И Месяц вставал, но не мог ступить и шагу, ибо тесна была его темница; а руки его, протянутые к Ульрике, натыкались на холодные влажные камни; прекрасный корабль, сотканный из солнечного света, исчезал во тьме.
«О Ульрике! О видение – нежное и зыбкое! Зачем ты здесь? Зачем колокола зовут меня?.. Не умерла надежда, не умерли мечты, но они немногого стоят здесь, под Иоанновым троном, в глубоких недрах, где не прижились даже пауки…»
… А однажды к нему явился Проспер Морталис. На нем были огромная собачья шуба и ногайская меховая шапка; пот лил у него по лицу. В левой руке датчанин держал судовой фонарь, а в правой – перетянутую тесьмой грамоту. Войдя в темницу-одиночку, датчанин остановился тут же, у порога – больше он не мог сделать ни шага, не наступив на узника. Поднеся фонарь к лицу Месяца, он долго всматривался в это лицо, бледное, исхудавшее, отрешенное; он силился узнать знакомые черты и, кажется, узнал их, ибо фонарь у него в руке дрогнул.
– О бедный Морталис! – прошептал Месяц. – И тебя растревожил мой неугомонный дух.
– Растревожил, господин Юхан, – ответил датчанин со слезами на глазах.- Да. Ты помнишь, Морталис, Штёртебеккера? Помнишь ли его вереницу призраков? – уже громче спросил Месяц.
– Помню, господин Юхан…
Бесы и звери злобно скалились из-за спины Морталиса, но отвратные гнусные личины их не пугали и даже не беспокоили Месяца, так как его верный Морталис был с ним.
– Наш «Юстус»… Он теперь у Штёртебеккера?
– Нет, там теперь «Сабина»… и «Опулентус»… А «Юстуса» там нет.
– Значит, не погиб «Юстус», – вздохнул с облегчением Месяц. – Я так и думал, что все это бред. Это оттого, что меня мучит жар, Морталис. Я горю и слабею. И скоро я буду с вами…
– Да, господин Юхан!… Клянусь Господом, вы достойны лучшего окружения. Вы свободны, мой друг! Вот царский указ… А теперь – на волю! Скорее на волю! Ни минуты более в этой могиле!…

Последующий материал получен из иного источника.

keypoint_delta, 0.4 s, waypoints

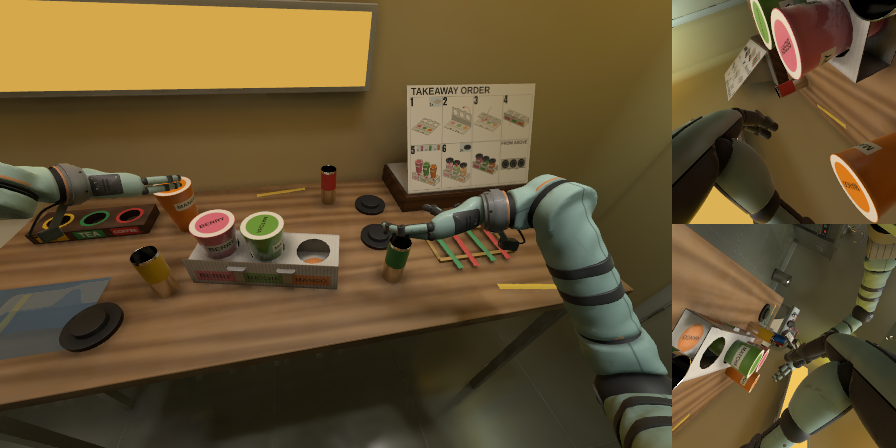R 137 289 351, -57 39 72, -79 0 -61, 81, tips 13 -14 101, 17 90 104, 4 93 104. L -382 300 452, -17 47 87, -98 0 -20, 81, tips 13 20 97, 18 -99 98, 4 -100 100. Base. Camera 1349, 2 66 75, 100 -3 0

Датчанин легко, будто малого ребенка, подхватил Месяца на руки и вынес его из темницы; грамоту же с царским указом бросил в лапы зверей и бесов. Те зарычали и закричали, словно у них, у голодных, отобрали лакомый кусок. Глаза их были красны от лютой ненависти; бесы от обиды и возмущения громко стучали копытами, а звери так сильно клацали зубами, что из десен у них вытекала кровь… «Що, брат, вывернулся?.. – слышал Месяц злобное шипение. – Що, вывернулся пока?..» Морталис, с ношей на руках взбегая по лестнице, обронил свою шапку; шапка эта покатилась вниз со ступени на ступень в самую Иоаннову преисподнюю и попала там в лапы к зверью; и поднялись из-за нее такие вой и визг, и разгорелась такая грызня, будто то была не шапка, а мешок с серебром. К тому времени, как эту шапку растащи-ли по нитке, по клочку меха, датчанин и Месяц уже были на воле – они сидели в снегу на берегу Москва-реки и вдыхали чистый морозный воздух; от этого воздуха ослабевший Месяц едва не лишился чувств.
Полторы недели они провели во всеми покинутом доме Месяца на Арбате – время, необходимое для того, чтобы помилованному узнику хотя бы немного прийти в себя после всех ужасов заключения, чтобы свыкнуться с вновь обретенной свободой и попытаться восстановить утраченные силы. За это время Месяц и Морталис почти никуда не выходили, заколоченных крест-накрест окон не раскрывали и из трех печей топили самую маленькую, используя в качестве дров простую еловую мебель – столы, скамьи, табуреты, кровати. Об отце своем Месяц узнал от одной девицы, Марфы, бывшей прислуги, – что отец был года два в царской немилости; все сына ждал, ждал, а не дождавшись, взялся разузнавать, что да как; от старых друзей узнал кое о чем, опечалился, на государя очень обозлился, а государь на него еще большую опалу наложил да наслал среди ночи опричников; и увезли старика неведомо куда; говорили, кто-то видел его в Торжке среди пленных ливонских немцев, бывших его подопечных, а больше ничего не было известно… Марфа та взялась и теперь прислуживать в доме; очень она жалела Месяца, видя его худобу и истерзанные руки; и очень зла была Марфа на Морталиса, немца картавого, когда тот из какого-нибудь покоя похищал очередную скамью.